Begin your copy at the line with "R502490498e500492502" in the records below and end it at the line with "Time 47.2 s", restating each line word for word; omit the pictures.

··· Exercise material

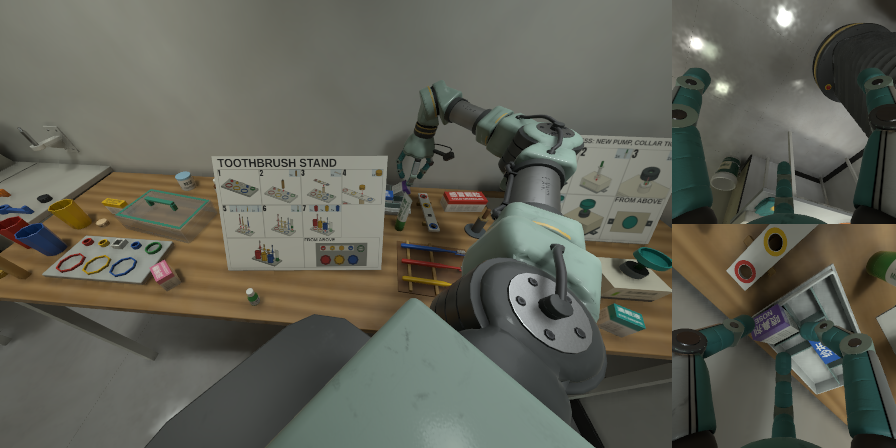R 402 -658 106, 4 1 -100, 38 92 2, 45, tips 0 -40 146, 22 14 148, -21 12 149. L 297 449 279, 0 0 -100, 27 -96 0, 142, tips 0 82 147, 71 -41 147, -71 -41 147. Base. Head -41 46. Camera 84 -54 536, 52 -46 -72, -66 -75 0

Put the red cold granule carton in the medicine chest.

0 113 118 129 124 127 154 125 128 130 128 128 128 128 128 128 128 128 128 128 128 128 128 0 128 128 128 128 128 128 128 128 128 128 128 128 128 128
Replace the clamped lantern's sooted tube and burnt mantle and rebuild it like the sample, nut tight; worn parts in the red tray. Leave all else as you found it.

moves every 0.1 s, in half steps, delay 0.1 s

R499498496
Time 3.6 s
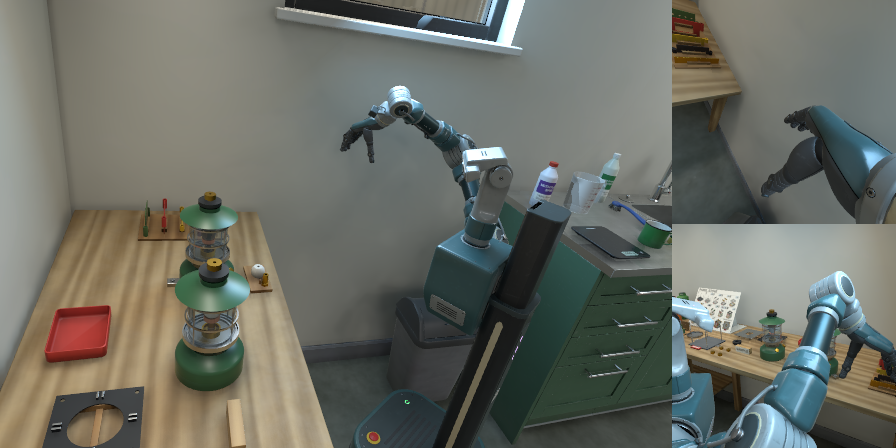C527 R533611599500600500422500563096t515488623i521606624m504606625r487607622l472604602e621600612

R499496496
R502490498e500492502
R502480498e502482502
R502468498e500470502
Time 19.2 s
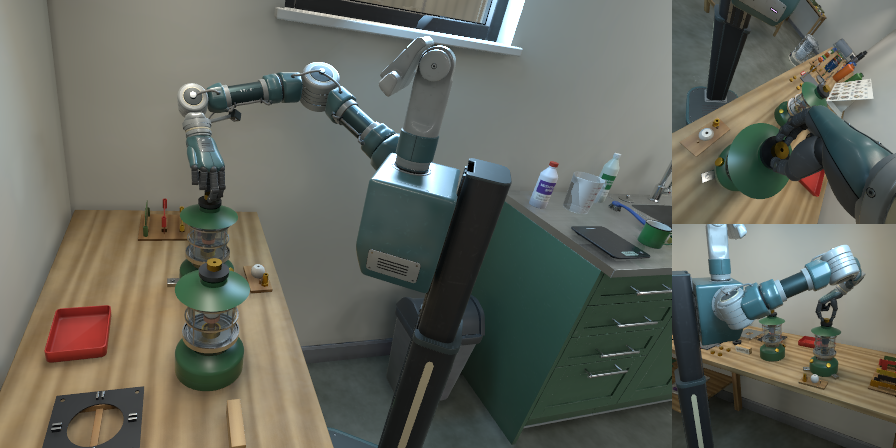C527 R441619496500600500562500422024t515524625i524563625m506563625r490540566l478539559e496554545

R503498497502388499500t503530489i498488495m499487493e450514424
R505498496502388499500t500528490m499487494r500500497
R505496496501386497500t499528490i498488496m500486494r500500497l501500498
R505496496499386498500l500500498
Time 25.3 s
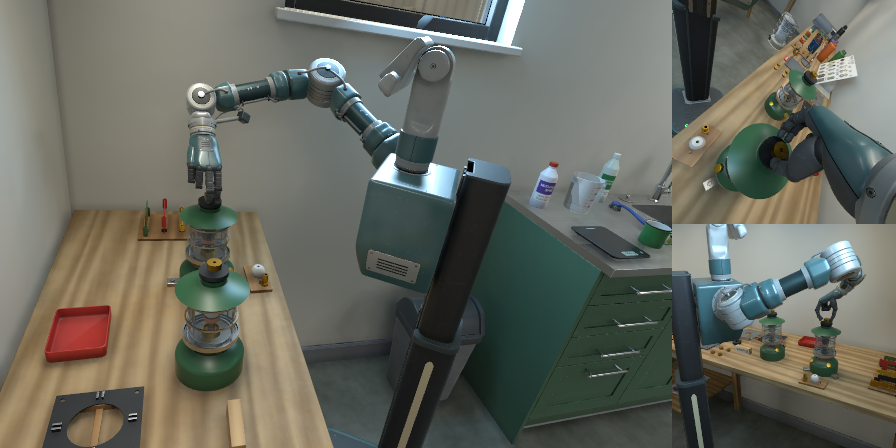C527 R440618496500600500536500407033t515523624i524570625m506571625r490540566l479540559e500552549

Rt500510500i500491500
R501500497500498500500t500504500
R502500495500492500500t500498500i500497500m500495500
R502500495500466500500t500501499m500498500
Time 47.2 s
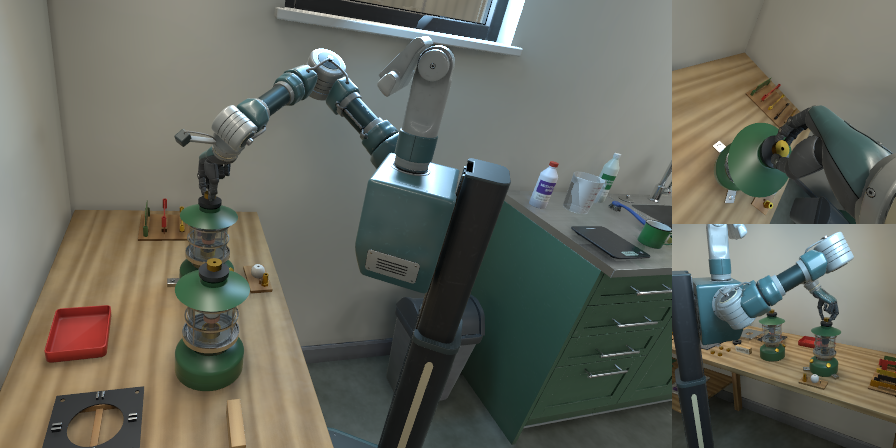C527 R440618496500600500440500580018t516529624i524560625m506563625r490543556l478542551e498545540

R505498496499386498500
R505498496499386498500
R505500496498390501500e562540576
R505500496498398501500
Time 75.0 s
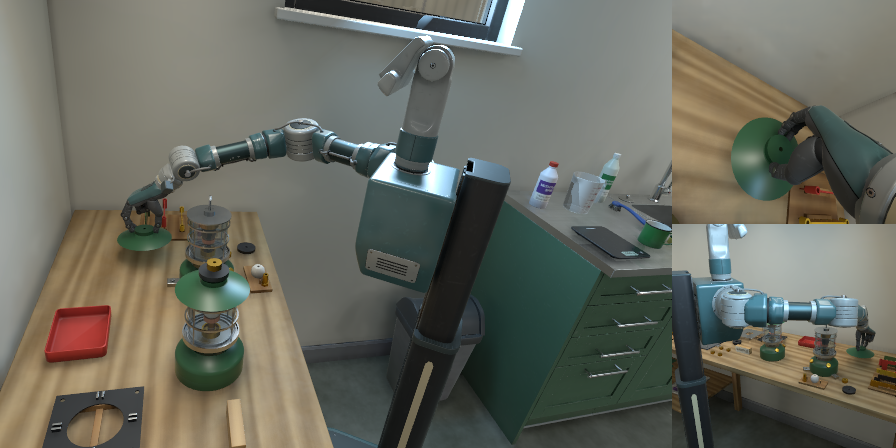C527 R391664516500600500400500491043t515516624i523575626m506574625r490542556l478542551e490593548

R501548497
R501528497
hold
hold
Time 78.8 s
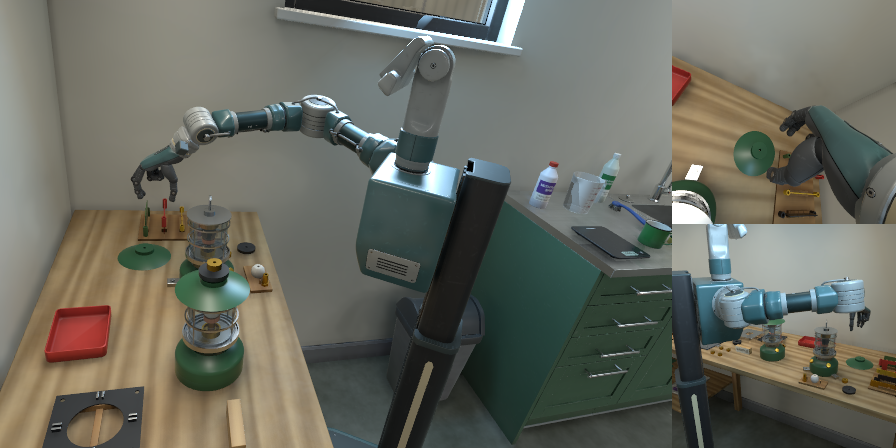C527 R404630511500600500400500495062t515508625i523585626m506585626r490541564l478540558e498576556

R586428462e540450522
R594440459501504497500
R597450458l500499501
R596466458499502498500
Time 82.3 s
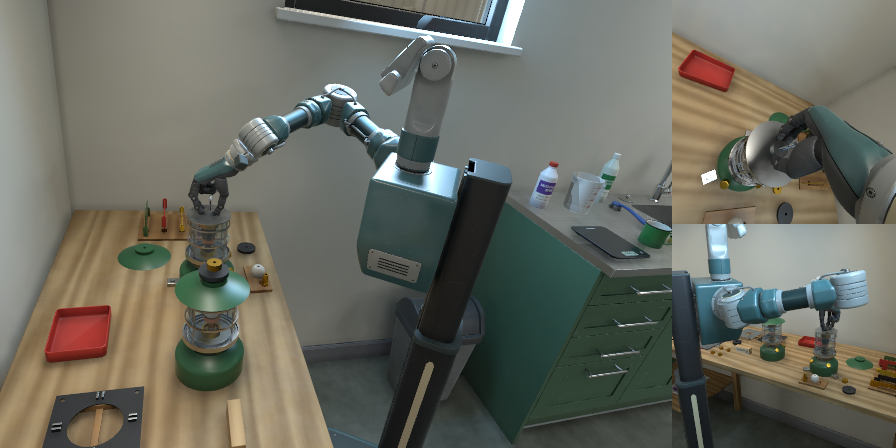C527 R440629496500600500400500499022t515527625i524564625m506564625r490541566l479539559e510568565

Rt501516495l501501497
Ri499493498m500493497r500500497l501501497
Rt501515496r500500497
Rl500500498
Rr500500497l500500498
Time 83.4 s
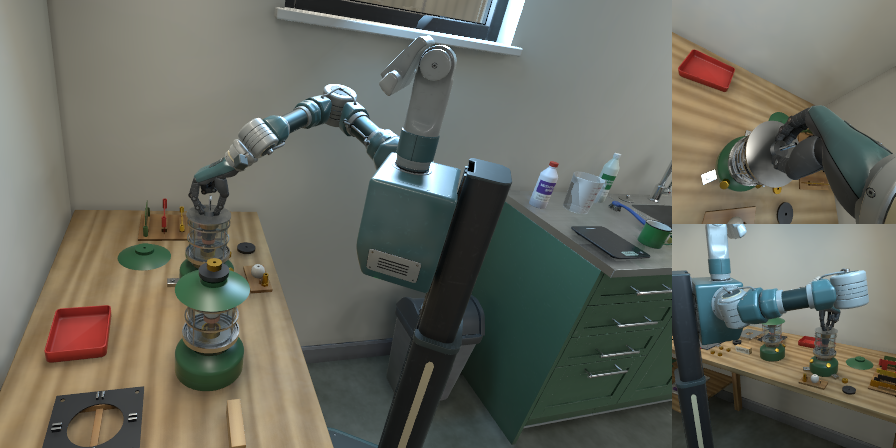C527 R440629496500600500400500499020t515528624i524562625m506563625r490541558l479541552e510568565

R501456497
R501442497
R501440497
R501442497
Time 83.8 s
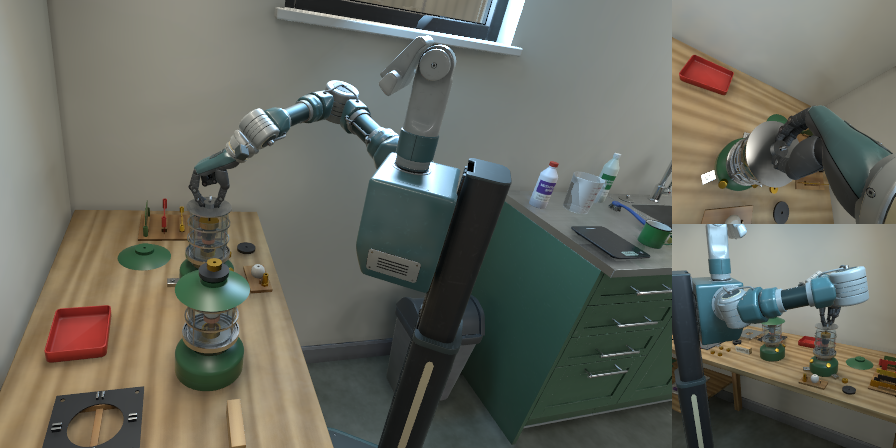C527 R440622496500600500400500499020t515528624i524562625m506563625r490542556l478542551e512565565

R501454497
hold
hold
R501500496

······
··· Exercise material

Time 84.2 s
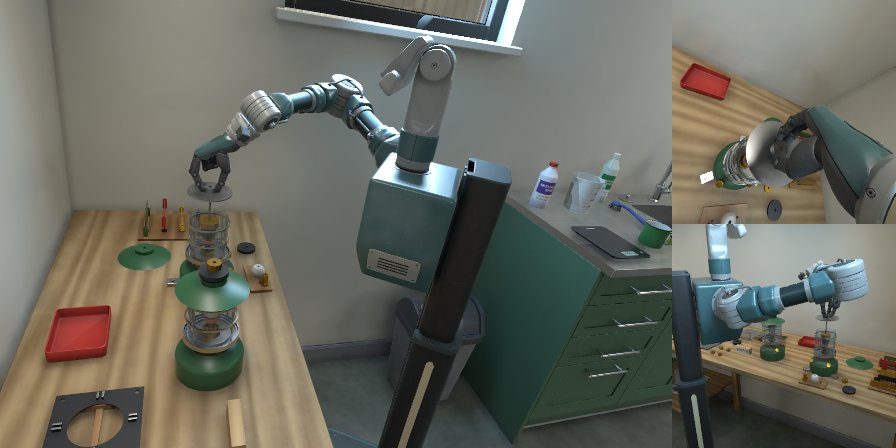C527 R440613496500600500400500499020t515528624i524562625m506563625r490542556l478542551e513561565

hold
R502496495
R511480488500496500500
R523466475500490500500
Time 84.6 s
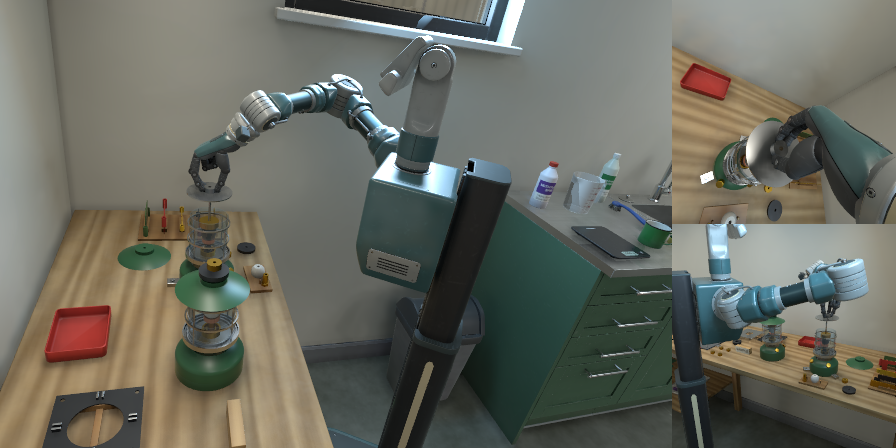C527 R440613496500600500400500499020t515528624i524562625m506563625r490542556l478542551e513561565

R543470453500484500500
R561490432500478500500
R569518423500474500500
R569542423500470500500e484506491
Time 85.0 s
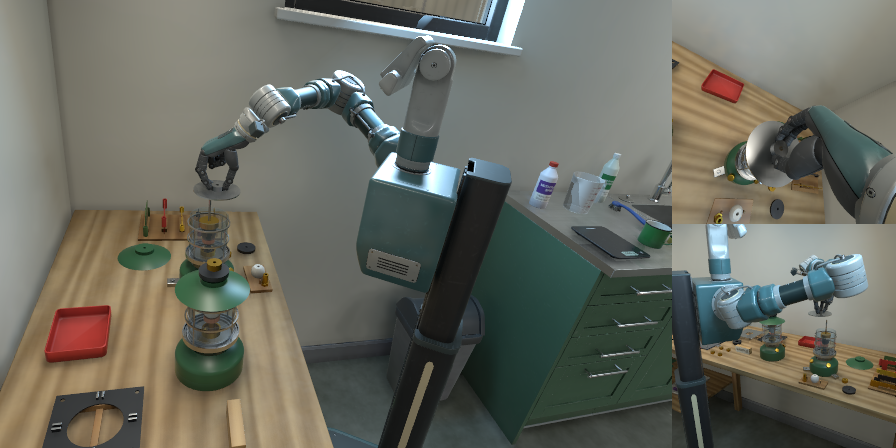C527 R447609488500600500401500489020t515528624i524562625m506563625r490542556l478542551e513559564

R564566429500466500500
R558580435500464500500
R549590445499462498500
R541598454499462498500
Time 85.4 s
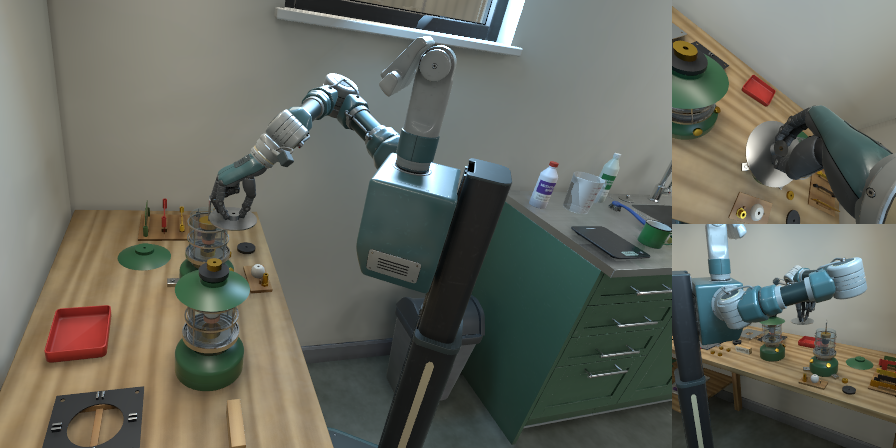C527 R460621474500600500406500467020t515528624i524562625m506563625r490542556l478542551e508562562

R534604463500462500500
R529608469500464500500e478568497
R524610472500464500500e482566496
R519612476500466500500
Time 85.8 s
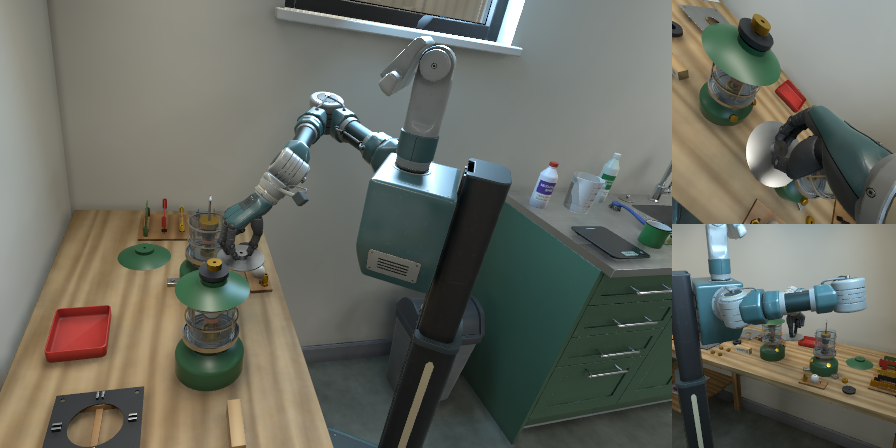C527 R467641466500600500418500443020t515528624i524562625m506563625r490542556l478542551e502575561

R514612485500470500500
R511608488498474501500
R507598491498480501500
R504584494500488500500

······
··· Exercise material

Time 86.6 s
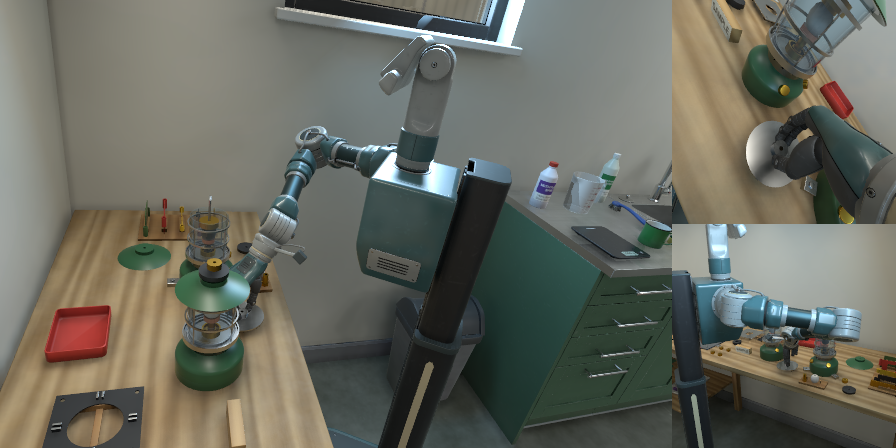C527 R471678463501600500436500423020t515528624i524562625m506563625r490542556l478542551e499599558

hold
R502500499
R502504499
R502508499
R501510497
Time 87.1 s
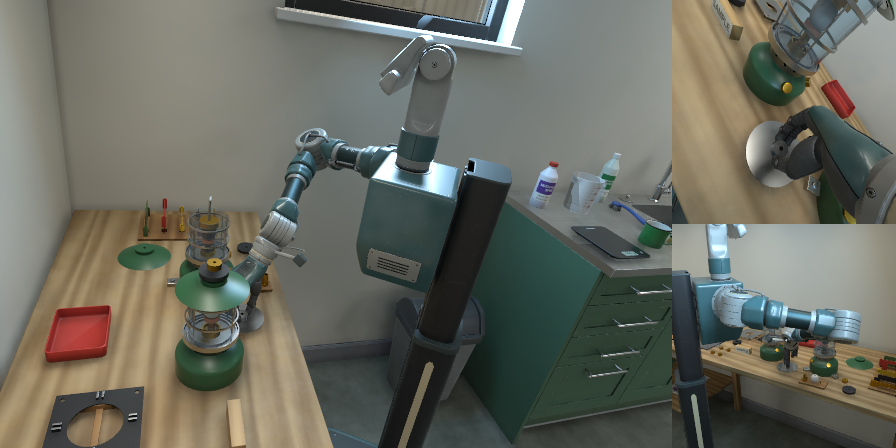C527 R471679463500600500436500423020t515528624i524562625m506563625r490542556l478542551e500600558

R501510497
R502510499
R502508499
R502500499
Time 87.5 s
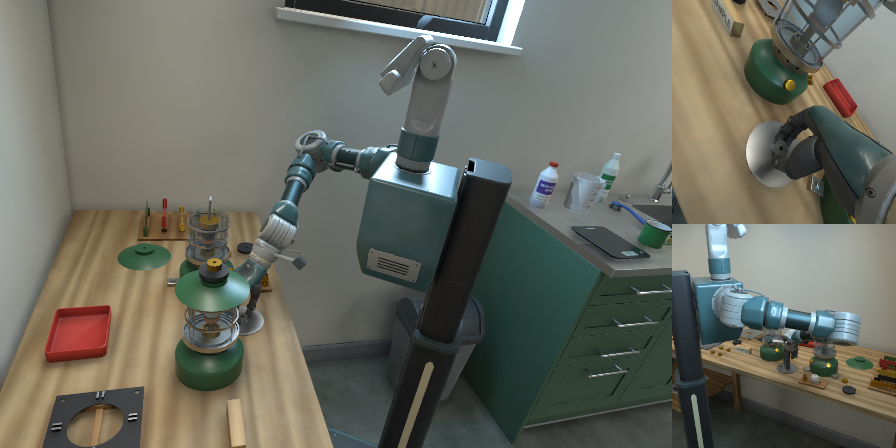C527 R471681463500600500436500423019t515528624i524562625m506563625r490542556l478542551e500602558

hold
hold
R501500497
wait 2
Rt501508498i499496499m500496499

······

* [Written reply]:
R502490498e500492502
R502480498e502482502
R502468498e500470502
Time 19.2 s
C527 R441619496500600500562500422024t515524625i524563625m506563625r490540566l478539559e496554545

R503498497502388499500t503530489i498488495m499487493e450514424
R505498496502388499500t500528490m499487494r500500497
R505496496501386497500t499528490i498488496m500486494r500500497l501500498
R505496496499386498500l500500498
Time 25.3 s
C527 R440618496500600500536500407033t515523624i524570625m506571625r490540566l479540559e500552549

Rt500510500i500491500
R501500497500498500500t500504500
R502500495500492500500t500498500i500497500m500495500
R502500495500466500500t500501499m500498500
Time 47.2 s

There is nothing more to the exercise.